Fonos: +56224153230, 24153208.
www.editorialforja.cl
info@editorialforja.cl
www.elatico.cl
Primera edición: marzo, 2016.
Prohibida su reproducción total o parcial.
Derechos reservados.
Ninguna parte de esta publicación, incluido el diseño de la cubierta, puede ser reproducida, almacenada o trasmitida de manera alguna ni por ningún medio, ya sea eléctrico, químico, óptico, de grabación o de fotocopia, sin permiso previo del editor.
Registro de Propiedad Intelectual: 261987
ISBN: N° 978-956-338-214-3
A mi madre.
A mis nietos:
Matías, Felipe, Joaquín y Laurita,
por darme tanto amor y
la energía que a veces me falta.
LOCUTOR: Radio del Corazón, 77 AM, como todas las noches a las 20:30 presenta un nuevo capítulo de Rocío del alba, con la participación protagónica de María Graciela del Valle como Rocío, Carlos Segura en el papel de Ignacio y Rafael Santana como don Jacinto.
(Entra música: Cabalgata de las Walkirias de Richard Wagner).
LOCUTOR: Detrás de las casas de la hacienda El Puma, cuando la luna está cubierta por densas nubes y ya se siente el ruido del viento presagiando la tormenta, dos jóvenes conversan bajo la tenue luz de un farol.
IGNACIO: ¿Vendrás conmigo, Rocío?
ROCÍO: Solo tú me importas, Ignacio. Nadie podrá separarnos.
IGNACIO: Rocío, Rocío. Acércate. Quiero envolverte en mis brazos.
ROCÍO: (Hondo suspiro). Bésame, Ignacio.
(Sonido de besos y de respiración entrecortada).
IGNACIO: (Con voz triste). Tu padre intentará separarnos. No dejará que su hija se case con un hombre pobre como yo.
(Se escucha Tristeza de Federico Chopin).
LOCUTOR: Rocío sabe que él tiene razón. Todavía le parece escuchar la voz de don Jacinto, diciéndole:
PADRE: Nunca, nunca, ¿me oyes?, antes muerto.
ROCÍO: (Respiración entrecortada.) Jamás podrá alejarte de mi lado.
(Pieza musical característica de inicio de comerciales: Moonlight Serenade de Glenn Miller).
LOCUTOR: Después de unos consejos, siga en Radio del Corazón, 77 del dial Amplitud Modulada, con Rocío del alba, escrita por el dramaturgo y actor, Carlos Segura. Y no olvide, Donde golpea el monito encontrará para la señora y el caballero los mejores sombreros de la capital.
CAPÍTULO 1
Apenas escuchó los comerciales, giró la perilla y apagó la radio. A la habitación solo entraba el reflejo intermitente del letrero luminoso del bar de la esquina que hacía ver las paredes rojas, verdes, rojas y luego verdes otra vez. Cansado de mirarlas, como todas las noches, se puso de pie y fue hasta el ropero para sacar la chaqueta de lino. La puerta tenía un espejo biselado con una trizadura en el tercio superior y cada vez que estaba frente a él, se encorvaba para no verse con un tajo en la cara. Esta vez, permaneció un buen rato contemplándose. Tendría que hacer algo, pensó. Ya no podía seguir así.
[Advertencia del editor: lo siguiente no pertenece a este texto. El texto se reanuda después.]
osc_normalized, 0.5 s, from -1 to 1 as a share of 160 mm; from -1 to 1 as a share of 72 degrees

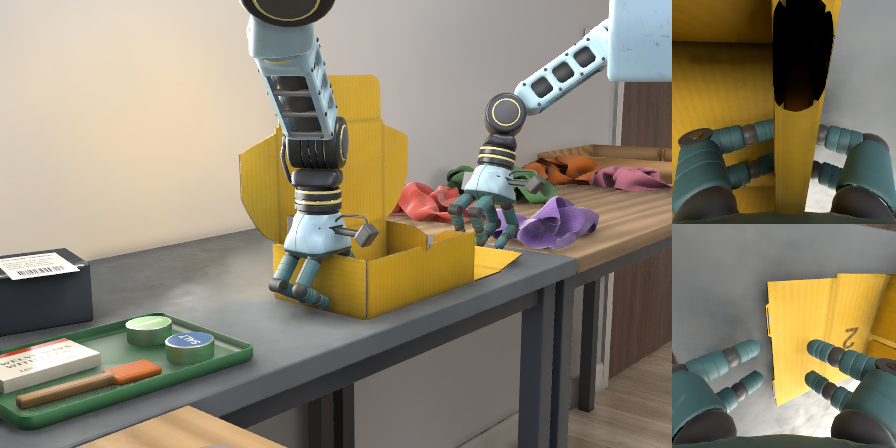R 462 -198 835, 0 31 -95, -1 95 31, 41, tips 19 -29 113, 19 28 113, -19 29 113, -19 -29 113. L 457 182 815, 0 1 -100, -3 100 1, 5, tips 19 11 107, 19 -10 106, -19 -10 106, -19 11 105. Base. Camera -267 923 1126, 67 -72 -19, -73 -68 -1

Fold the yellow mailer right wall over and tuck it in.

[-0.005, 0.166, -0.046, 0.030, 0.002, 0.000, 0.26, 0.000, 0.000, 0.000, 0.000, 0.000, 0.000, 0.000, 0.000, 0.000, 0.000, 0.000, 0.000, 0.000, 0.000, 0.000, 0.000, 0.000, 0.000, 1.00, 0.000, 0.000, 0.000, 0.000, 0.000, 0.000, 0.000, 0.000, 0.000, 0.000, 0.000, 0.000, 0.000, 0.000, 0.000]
Sacó el vestón. Todavía aguanta otra postura, dedujo y se lo puso sin prender la luz. La casera se daría cuenta. Siempre parece observarlo todo y rápidamente la tendría golpeando en la puerta para cobrar los dos meses que le debía. Nunca iba a perdonarle a su padre que lo tuviera en ese cuchitril. Arrégleselas como pueda, le había dicho. Yo no estoy para gastar plata en carreras de maricas. Al recordarlo, se le apretaba el estómago de rabia.
En silencio salió al pasillo con la toalla en el cuello y la gomina en la mano, deseando fervientemente que el baño no estuviera ocupado. Pensó con indignación en todo el tiempo que esperaba a veces por las mañanas cuando la rubia de la pieza de enfrente se encerraba y hacía caso omiso de los golpes en la puerta, para salir luego como escaparate de tienda, diciendo disculpe
, con una sonrisa estúpida. En esta oportunidad fue afortunado y, en pocos minutos, estuvo listo para partir hacia Il Bosco.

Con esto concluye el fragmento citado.